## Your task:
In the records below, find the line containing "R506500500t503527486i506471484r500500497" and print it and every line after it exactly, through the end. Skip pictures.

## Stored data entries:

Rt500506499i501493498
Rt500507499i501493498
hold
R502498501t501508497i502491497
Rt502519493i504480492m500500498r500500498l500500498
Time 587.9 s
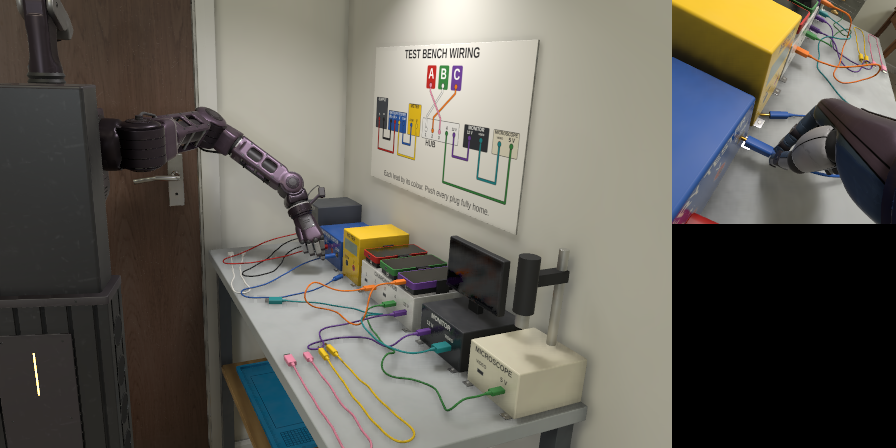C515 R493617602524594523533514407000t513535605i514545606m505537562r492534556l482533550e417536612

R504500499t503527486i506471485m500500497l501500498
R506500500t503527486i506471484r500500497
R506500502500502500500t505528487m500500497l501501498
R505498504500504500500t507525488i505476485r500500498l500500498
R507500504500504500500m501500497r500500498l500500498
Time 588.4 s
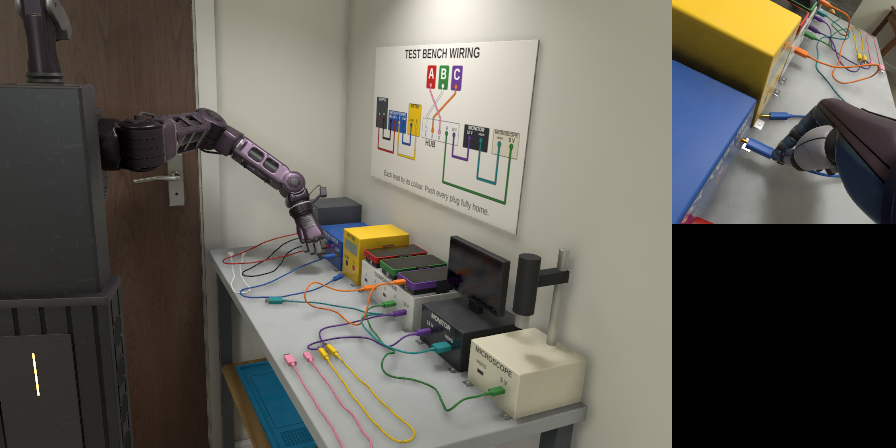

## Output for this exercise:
R506500500t503527486i506471484r500500497
R506500502500502500500t505528487m500500497l501501498
R505498504500504500500t507525488i505476485r500500498l500500498
R507500504500504500500m501500497r500500498l500500498
Time 588.4 s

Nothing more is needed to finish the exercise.